Bust of Plato (ca. 370 BC) Academia in Athens (Public Domain)

Bust of Plato (ca. 370 BC) Academia in Athens (Public Domain)

Plato’s Theaetetus

Plato, who possibly coined the original term ‘philosophia’, was big on medical metaphors – sometimes regarding philosophical nostrums as specifics for the betterment or cure of a sick body politic, at other times for a morally unhealthy individual soul. Much of Plato’s philosophy was to do with individual ethics, right and wrong, justice and injustice, where goodness, for him, required an ultra-high level of intellectual capacity. His most famous pupil Aristotle cast his intellectual net far wider, though he too wrote memorably on ethics, and especially on the ethics of friendship, but for him the social-political context of behavior mattered as much as did personal probity.
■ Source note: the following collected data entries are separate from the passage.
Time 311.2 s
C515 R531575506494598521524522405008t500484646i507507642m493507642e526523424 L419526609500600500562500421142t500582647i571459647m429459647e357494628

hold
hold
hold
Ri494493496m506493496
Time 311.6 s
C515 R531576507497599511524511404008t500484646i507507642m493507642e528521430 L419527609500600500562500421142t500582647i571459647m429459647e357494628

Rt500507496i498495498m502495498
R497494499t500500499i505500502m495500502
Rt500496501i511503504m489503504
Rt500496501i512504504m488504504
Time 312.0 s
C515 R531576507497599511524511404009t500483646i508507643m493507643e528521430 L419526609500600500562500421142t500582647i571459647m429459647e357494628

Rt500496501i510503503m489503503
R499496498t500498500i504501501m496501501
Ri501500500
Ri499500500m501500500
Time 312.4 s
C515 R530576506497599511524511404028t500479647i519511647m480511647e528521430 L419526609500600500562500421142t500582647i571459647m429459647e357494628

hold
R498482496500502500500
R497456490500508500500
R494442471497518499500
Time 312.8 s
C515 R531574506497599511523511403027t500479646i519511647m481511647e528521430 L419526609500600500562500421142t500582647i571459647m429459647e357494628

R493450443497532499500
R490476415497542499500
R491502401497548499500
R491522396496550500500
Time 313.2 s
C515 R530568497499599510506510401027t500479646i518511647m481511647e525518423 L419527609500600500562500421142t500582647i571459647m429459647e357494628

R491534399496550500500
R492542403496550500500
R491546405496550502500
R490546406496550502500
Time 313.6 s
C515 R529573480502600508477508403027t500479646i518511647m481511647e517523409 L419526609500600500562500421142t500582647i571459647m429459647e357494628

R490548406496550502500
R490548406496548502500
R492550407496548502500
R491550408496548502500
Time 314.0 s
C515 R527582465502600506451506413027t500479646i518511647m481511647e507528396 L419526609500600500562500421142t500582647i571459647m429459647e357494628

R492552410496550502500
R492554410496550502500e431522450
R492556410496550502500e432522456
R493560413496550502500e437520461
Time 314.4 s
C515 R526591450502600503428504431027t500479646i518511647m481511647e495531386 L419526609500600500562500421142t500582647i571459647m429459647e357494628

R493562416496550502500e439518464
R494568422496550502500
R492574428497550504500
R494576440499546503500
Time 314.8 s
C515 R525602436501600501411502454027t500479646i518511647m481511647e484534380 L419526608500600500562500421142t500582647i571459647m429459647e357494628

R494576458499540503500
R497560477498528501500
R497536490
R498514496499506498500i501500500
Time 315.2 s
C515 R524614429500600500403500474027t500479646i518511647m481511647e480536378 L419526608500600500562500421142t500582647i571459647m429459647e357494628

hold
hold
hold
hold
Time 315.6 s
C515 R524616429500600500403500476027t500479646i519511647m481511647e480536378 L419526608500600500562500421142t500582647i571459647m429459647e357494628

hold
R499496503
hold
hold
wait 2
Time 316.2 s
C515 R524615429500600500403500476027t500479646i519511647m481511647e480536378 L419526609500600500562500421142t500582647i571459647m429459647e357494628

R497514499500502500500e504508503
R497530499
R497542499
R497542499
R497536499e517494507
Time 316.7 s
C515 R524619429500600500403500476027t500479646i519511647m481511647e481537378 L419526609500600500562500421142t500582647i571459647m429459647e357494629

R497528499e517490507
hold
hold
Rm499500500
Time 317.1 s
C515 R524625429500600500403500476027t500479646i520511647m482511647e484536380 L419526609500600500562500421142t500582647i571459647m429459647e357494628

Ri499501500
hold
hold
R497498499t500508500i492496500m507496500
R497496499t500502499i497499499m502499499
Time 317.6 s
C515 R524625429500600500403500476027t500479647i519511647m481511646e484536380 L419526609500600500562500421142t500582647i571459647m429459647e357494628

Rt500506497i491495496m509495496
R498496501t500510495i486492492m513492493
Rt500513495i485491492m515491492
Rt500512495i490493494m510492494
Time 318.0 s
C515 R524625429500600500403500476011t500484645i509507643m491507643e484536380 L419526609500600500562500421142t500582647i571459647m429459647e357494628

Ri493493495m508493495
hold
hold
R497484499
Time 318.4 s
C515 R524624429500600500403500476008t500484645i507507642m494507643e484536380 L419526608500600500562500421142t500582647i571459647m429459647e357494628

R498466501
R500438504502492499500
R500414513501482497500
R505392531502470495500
Plato presented his philosophy through the medium of invented dialogues, tried out first on his pupils at his Athens Academy of higher learning (founded in the 380s), later published on papyrus as finished works, many of which are also considered masterpieces of prose literature. They exemplify the so-called ‘Socratic’ Question-and-Answer method of enquiry, so named because Plato’s mentor Socrates (who never wrote a word) is featured in almost all of his dialogues as the principal interlocutor. It must be emphasized that these dialogues are not transcripts, but Platonic creations or fictions. The ‘Socrates’ character is very much Plato’s version of him. Plato lived to a very great age, and the dialogues were published over some three decades; the Theaetetus, named for one of Socrates’ two principal discussants, is thought to fall towards the end of that period.

Like most of the earliest, this dialogue focuses on a single definitional question, a matter of epistemology: What is knowledge? Theaetetus has three attempts at trying to define it, and none of them satisfies ‘Socrates’.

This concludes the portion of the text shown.